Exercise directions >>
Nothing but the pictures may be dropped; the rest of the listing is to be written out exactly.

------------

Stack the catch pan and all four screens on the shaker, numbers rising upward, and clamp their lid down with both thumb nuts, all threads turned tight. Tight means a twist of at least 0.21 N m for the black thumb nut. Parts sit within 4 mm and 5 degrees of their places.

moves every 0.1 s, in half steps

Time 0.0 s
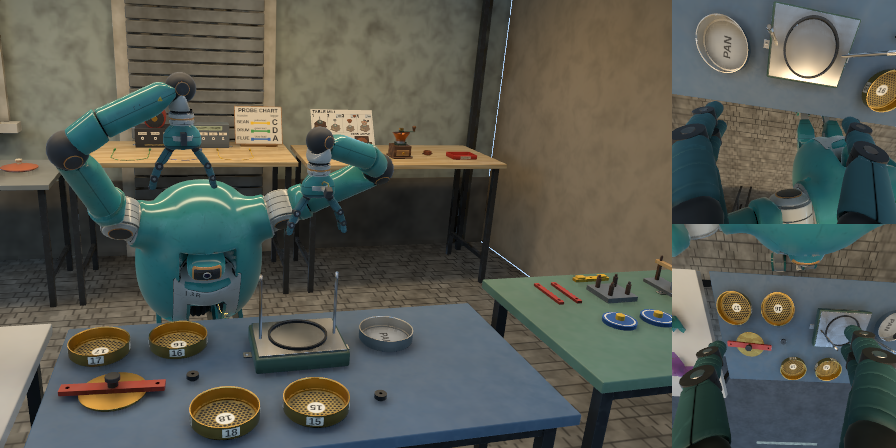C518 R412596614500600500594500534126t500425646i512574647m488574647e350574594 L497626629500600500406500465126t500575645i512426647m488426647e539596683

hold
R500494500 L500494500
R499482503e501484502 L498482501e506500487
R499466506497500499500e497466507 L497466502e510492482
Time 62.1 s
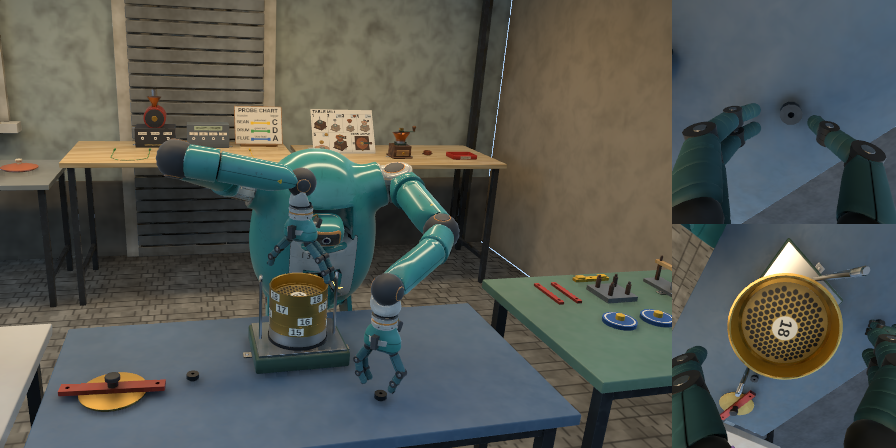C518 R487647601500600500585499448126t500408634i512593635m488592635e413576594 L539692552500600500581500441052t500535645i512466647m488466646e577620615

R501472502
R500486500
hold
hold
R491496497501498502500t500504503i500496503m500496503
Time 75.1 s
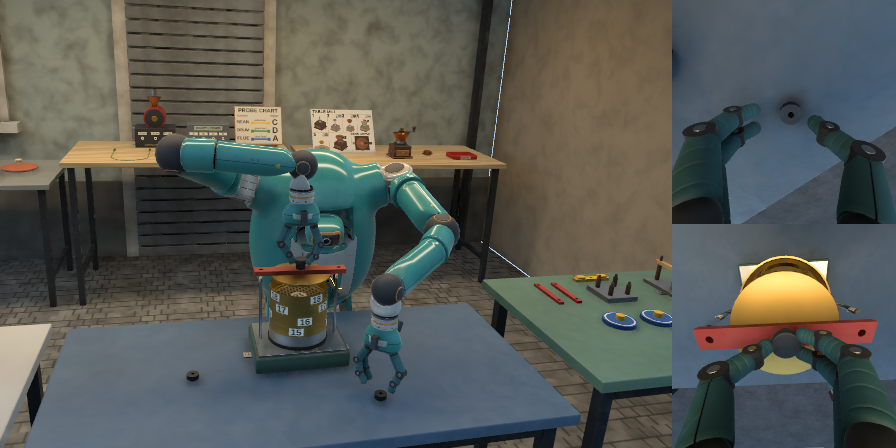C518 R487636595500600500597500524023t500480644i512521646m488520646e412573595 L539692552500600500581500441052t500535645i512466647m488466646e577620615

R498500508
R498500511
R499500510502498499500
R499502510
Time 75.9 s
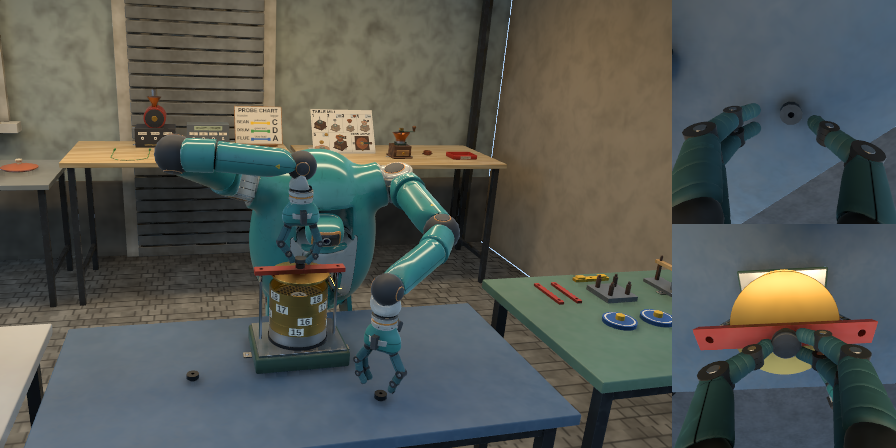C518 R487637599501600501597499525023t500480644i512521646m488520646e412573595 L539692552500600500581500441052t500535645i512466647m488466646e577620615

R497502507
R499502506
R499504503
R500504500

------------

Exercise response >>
Stack the catch pan and all four screens on the shaker, numbers rising upward, and clamp their lid down with both thumb nuts, all threads turned tight. Tight means a twist of at least 0.21 N m for the black thumb nut. Parts sit within 4 mm and 5 degrees of their places.

moves every 0.1 s, in half steps

Time 0.0 s
C518 R412596614500600500594500534126t500425646i512574647m488574647e350574594 L497626629500600500406500465126t500575645i512426647m488426647e539596683

hold
R500494500 L500494500
R499482503e501484502 L498482501e506500487
R499466506497500499500e497466507 L497466502e510492482
Time 62.1 s
C518 R487647601500600500585499448126t500408634i512593635m488592635e413576594 L539692552500600500581500441052t500535645i512466647m488466646e577620615

R501472502
R500486500
hold
hold
R491496497501498502500t500504503i500496503m500496503
Time 75.1 s
C518 R487636595500600500597500524023t500480644i512521646m488520646e412573595 L539692552500600500581500441052t500535645i512466647m488466646e577620615

R498500508
R498500511
R499500510502498499500
R499502510
Time 75.9 s
C518 R487637599501600501597499525023t500480644i512521646m488520646e412573595 L539692552500600500581500441052t500535645i512466647m488466646e577620615

R497502507
R499502506
R499504503
R500504500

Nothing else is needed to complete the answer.